Cedar and I snuggled into our row. I wondered who would be brave enough to sit with us. I looked up and saw the woman that joyfully waved at Cedar earlier in line. She said; "May I sit with you two?". What I loved about her question was that the tone was full of hope. Again I took a deep breath of relief. "Yes, yes...please do!"
We spent the remainder of the flight giddily getting to know one another and Cedar was so calm and curious and lovely the entire time. We both found her so charming and witty and adventurous. She had been a single mom since her children were little and now they are grown, one living in India and the other a white water rafting instructor at Tahoe. She shared how important it was to her that they grew up with a sense of adventure and knowing how big the world is out there. When they were young, their family would take trips to places just because there was a deal on a flight. It didn't matter where...they just went. She was in her early 60's now and was applying to National Forests all around our country so that she could experience living and working in the woods. I couldn't get enough of her wild stories. She was so inspiring.
While we were sharing about one another's lives, she would take Cedar from me at the very moment I needed her to without me asking. She was so in tune with me, having traveled for years with little ones herself (and now as a grandmother). I felt nurtured and cared for and listened to. Cedar fell in love with her. He stroked her face and kissed her cheeks (wide mouth baby kisses) and laughed at her adorable and joy-soaked voice.
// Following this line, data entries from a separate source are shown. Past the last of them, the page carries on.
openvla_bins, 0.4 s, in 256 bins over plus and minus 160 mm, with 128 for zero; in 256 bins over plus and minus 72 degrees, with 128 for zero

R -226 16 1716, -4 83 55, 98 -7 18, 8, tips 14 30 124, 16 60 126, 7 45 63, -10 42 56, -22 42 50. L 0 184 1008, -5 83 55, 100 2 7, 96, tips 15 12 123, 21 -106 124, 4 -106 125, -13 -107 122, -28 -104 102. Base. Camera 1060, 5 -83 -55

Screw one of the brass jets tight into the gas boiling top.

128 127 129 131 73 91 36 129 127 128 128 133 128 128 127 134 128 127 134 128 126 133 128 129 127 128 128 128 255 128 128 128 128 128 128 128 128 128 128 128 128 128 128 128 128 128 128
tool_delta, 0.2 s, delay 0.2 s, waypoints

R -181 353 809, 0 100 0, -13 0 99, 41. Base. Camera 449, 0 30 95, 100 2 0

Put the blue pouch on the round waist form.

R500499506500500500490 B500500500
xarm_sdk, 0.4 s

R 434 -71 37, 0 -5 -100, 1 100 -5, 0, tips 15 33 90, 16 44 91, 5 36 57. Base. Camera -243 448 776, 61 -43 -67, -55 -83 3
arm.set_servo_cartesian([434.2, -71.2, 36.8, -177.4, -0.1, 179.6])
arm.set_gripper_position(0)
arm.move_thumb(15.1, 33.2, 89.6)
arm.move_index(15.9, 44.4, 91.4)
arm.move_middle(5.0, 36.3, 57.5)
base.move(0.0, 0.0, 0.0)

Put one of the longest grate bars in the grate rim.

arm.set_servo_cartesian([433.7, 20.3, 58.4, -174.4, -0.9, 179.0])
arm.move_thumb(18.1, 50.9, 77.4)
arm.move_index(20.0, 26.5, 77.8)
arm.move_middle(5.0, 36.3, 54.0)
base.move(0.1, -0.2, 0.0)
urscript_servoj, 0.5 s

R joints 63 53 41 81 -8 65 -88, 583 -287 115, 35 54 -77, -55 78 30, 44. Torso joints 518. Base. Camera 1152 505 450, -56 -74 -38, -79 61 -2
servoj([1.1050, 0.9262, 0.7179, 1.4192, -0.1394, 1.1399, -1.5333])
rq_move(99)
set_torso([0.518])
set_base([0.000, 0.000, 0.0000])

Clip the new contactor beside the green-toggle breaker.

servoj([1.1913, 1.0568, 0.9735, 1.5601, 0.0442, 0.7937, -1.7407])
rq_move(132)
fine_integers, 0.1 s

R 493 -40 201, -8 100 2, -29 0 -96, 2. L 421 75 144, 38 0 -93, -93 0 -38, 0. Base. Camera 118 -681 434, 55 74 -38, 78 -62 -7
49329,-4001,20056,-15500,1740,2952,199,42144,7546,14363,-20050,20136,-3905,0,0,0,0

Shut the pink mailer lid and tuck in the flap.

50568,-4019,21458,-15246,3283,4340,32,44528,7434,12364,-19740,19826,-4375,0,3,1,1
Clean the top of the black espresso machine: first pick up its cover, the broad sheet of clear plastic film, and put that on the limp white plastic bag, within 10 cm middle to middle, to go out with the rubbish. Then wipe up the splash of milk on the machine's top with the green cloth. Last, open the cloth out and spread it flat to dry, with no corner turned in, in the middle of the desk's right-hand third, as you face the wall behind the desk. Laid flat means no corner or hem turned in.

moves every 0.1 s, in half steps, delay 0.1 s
Cedar also smiled at all who sat around us and I saw a calm wash over them when they looked in his eyes.
While we were landing, the woman had shared with me that someone in her family adopted and how special that little boy is. It was then that I shared Cedar was adopted too. She took a deep breath in and with her hand over her heart, big juicy tears welled up in her eyes. She said; "He is so very special and you two were so meant for one another. That is very clear to me." I then broke down in tears and laughter and no more words needed to be said between us. We wiped our tears and she patted her hand on my knee and we both nodded and I held Cedar tight as we landed. Before walking off of the plane, we exchanged emails and hugged.
I couldn't help but notice how healing Cedar was. To the old man in line. To the woman sitting next to us. To the flight attendants. To the teenagers sitting behind us. To the man in a suit and his laptop in front of us. I saw walls come down at just one gaze in his soulful eyes. This is something I will never get used to and always cherish when it comes to his gentle spirit.
What a brave and healing person he is. I feel so honored to have been chosen as his mother.
Will share about the sweet time with my family soon.